The importance of energy efficiency in the operation of the built environment is becoming increasingly important. Energy use in the building sector has exceeded both transportation and industry, while within buildings heating, ventilation, and air conditioning has the greatest share. In light of the recent pandemic forcing governments to issue quarantines and stay-at-home orders people are spending even more time indoors, this further emphasizes the importance of proper ventilation and the impacts on energy use. The purpose of this research was to perform a case study of a low environmental impact demonstration house to compare the energy performance of various ventilation strategies. The ventilation strategies varied by overall airflow rate, control strategy, and the presence of heat recovery. Performance was evaluated by establishing a model in IDA ICE, an equation-based modeling tool for the simulation of indoor thermal climate and energy use.

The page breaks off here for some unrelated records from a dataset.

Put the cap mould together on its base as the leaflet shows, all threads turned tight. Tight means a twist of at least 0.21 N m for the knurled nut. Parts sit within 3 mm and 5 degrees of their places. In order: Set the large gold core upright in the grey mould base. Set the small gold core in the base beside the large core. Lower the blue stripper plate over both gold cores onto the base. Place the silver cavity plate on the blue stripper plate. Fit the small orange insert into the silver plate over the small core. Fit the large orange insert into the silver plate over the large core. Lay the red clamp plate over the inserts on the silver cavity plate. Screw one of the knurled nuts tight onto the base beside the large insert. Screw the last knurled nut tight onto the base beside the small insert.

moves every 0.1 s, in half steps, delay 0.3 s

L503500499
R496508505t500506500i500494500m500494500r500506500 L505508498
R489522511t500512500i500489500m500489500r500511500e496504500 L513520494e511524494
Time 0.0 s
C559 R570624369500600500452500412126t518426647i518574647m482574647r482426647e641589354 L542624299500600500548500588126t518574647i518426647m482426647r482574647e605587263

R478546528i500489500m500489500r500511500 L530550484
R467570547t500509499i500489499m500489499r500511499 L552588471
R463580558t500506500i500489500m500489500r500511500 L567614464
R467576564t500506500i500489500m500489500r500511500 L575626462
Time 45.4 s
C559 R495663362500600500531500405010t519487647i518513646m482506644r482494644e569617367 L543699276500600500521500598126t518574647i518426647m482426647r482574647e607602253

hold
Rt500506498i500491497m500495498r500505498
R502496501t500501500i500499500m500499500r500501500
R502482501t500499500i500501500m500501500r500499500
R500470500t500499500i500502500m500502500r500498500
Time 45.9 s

The results showed energy savings due to demand-control with a reduction of 12.5%. Results also showed similar savings with a heat recovery system, indicating that any savings in heat loss due to heat recovery is at the expense of increased auxiliary energy. In this particular case, the benefit of upgrading to a heat recovery system from simple demand control set up is not readily apparent. Results also demonstrated trends and possible complications useful to future research plans that aim to measure real world ventilation performance, including how differences in the number and location of sensors impact the efficacy of the demand-controlled systems. A secondary aim was to observe how a newly constructed, low environmental impact home built in Sweden performs according the residential LEED energy budget. The results demonstrated that constructing a house using low impact materials with low embodied energy does not have to negatively impact energy performance, scoring extremely well in the Energy and Atmosphere category of a widely used sustainable building rating system.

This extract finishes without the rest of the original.